The case remains the one of the most enduring mysteries in criminal history.

What did happen to Dan Cooper and the $200,000?

Unlike fiction, it’s a story without a satisfying ending. The truth is we’ll probably never know.


CRY JUSTICE: Charlie George, book 4

There’s the law.  Or there’s justice.

Most extreme acts of violence are pretty random. But murdering someone and impaling their head on the railing outside the Royal Courts of Justice, well that takes planning.  And when the pathologist finds a page from a book rammed down the dead man’s throat, DI Charlie George thinks it’s safe to assume that someone, somewhere, wants to send a message.

But people who have the resources to plan a murder like that, they’ve also got the nous not to get caught. So Charlie knows he has a problem.  Whoever the killer is, he doesn’t think they’ve finished doling out rough justice just yet. He just wishes he could summon the enthusiasm to stop them.

Because sometimes people really do get what’s coming to them.

You have to wonder: which side of the law is justice really on?

The DI Charlie George series is published by Little, Brown, London and all books are available as eBook, paperback or hardback and also on audio. 



  1. This is one of my favorite real-life stories that became an urban legend. D.B. Cooper shows up in books, movies, and other fiction every year. There were clubs dedicated to finding either the loot or him or both. We all have our favorites story as to what really happened. I was in high school when this happened and it was much more fun than the war in Vietnam, overdose deaths of Janis Joplin and Jimi Hendricks, the breakup of the Beatles or any other current news. I like to think that he dropped some ‘red herring’ bundles of cash along the route before he jumped and maybe one left on the steps to ‘self-jump’ after he did. I think he had a great plan and stuck to it. He led a secret, normal life that ended in its due time.

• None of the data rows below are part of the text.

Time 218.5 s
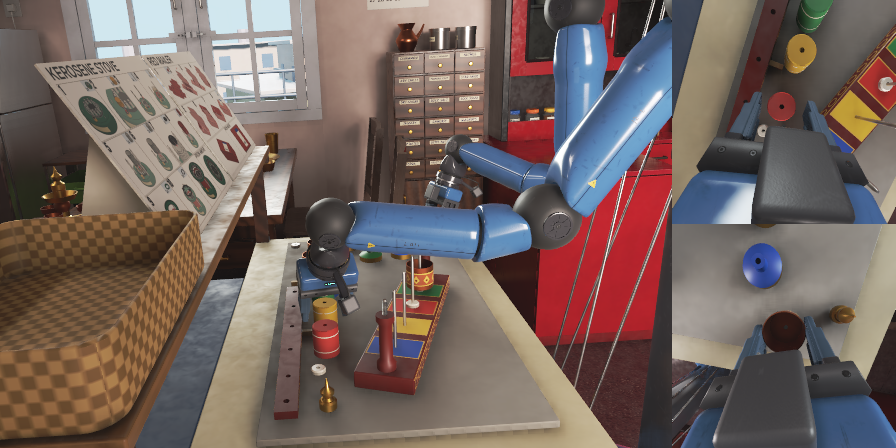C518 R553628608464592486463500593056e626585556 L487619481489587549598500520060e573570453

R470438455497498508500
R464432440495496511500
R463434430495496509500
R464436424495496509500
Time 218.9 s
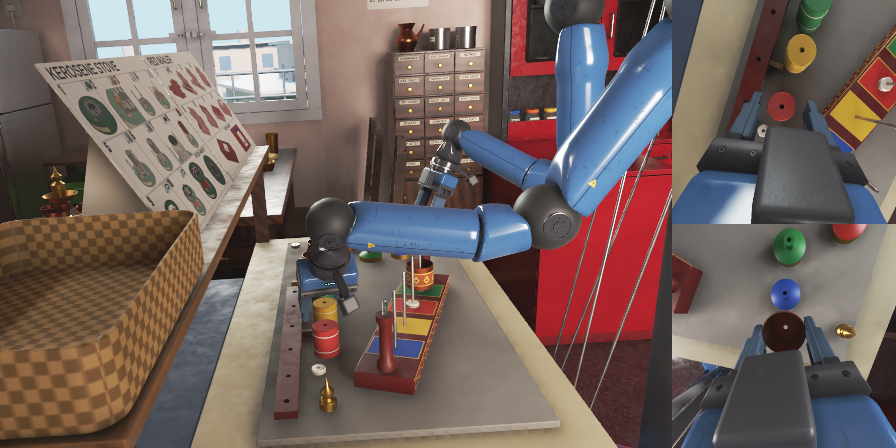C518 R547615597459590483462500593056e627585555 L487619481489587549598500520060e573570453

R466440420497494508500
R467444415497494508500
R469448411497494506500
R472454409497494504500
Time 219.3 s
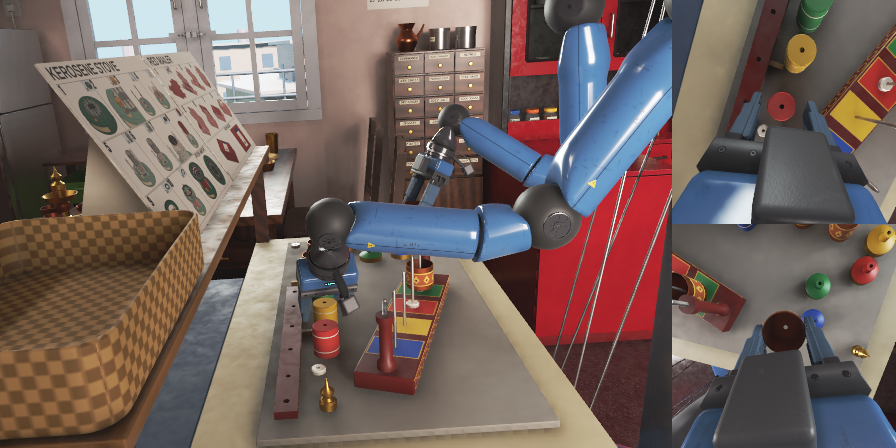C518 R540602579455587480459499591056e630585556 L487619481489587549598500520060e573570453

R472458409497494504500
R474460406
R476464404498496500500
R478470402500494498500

    1. Thanks, Janet. I think one of the great things about mysteries is they allow us to create our own endings. Intriguing: all that planning, and then he jumps out of the plane into the night time wilderness with marked money, without a clue what to do next? Unlikely. He must have been one smart fella because, unlike all the ones that followed, he was the only one the FBI couldn’t catch, or even name.

  2. I was 24 yo and flying from Portland to San Diego that night. I missed my connection in San Francisco. Always wondetred if it was because of him.